# TODO
Instruction for Hugging Face
- First install awq if wants to run awq models
- Then install latest version of `transformers` to be able to run Qwen-VL
- The order matters because awq donwgrades transformers to a version where Qwen-VL is not available

# Change the log file saving to the same dir as the results. Create a dir that holds logs


# Agentic:
## - Possibily select and caption images from external database
## - Smart State selection
## - Each agent can have a propose and critique loop inside
## - Example selector
## - Memory consolidator
## - Memory retriever


## Logistics
- Documentation for `experiments_utils`
- Cleanup of Prompt Constructors
- Improve naming and pattern for results organization considering the Agent configuration (currently based on provider and model used).
    - Why: models can differ among sub-agents; this pattern dont tell if e.g. Critique was used (the config is saved within the folders though, so it's possible to know from them)
- Organize the Agent and PromptConstructor classes. Create one class for each agent, their prompt constructors and other components.
- In the ExecutorAgent, change the way that feedback is given for parsing error:
    - Move the logic to create the verbal feedback from env_utils to the Agent file
    - Use the act_parse_retry function from the Agent class

- in `prompt_constructor.py`:
    - Refactor 'instruction' structure. Instead, dir structure separating `examples`, `system_prompts`, interaction-level `prompt_template` , etc
    - Implement dynamic examples

- Refactor the captioning logic. Files: image_utils, captioner_utils, host_captioner.py
- Modularize away the data collection code from `test` loop in `run.py`
- Modularize prompt creation for HuggingFace in `prompt_constructor.py`

- Code and test for other generation algorithms, e.g., beam search? Currently: greedy decoding or temperature with p/k sampling

## Bugs on the environment
- SOM click-failure cases for when elements are not exactly on the center
    - for the `click` action, ad-hoc solution that works. See if can be a problem for `type` and other actions that requires clicking but dont change url
    - file: browser_env/actions.py -> execute_action

- shopping 309: image input sento to GPT was too zoomed in. Why?
- in the SOM marker, there are elements such as [A] which are not explained in the prompt. They seem to be 'anchor' elements from the HTML / DOM tree.
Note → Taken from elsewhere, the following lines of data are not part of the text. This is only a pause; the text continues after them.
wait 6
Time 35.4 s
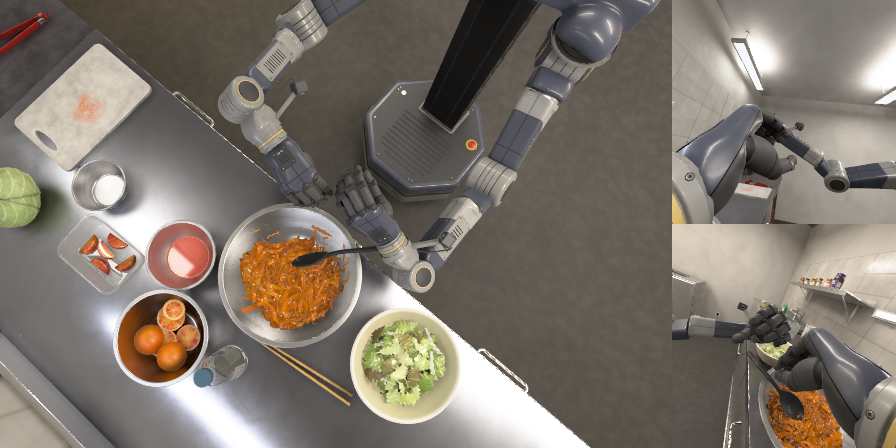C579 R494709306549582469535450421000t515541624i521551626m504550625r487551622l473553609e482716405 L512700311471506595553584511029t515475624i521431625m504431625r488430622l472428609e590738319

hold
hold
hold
Give more context to the model.

- in browser_env/actions.py , `create_id_based_action` 
    - the `type` action automatically adds the `enter` command. 
    - This helps for some test files: example when have to 'search' for an object
    - But is a problem in others (like shopping 237, where Agent has to fill the user address).
    - Possible solution: Let the agent decide when to press enter?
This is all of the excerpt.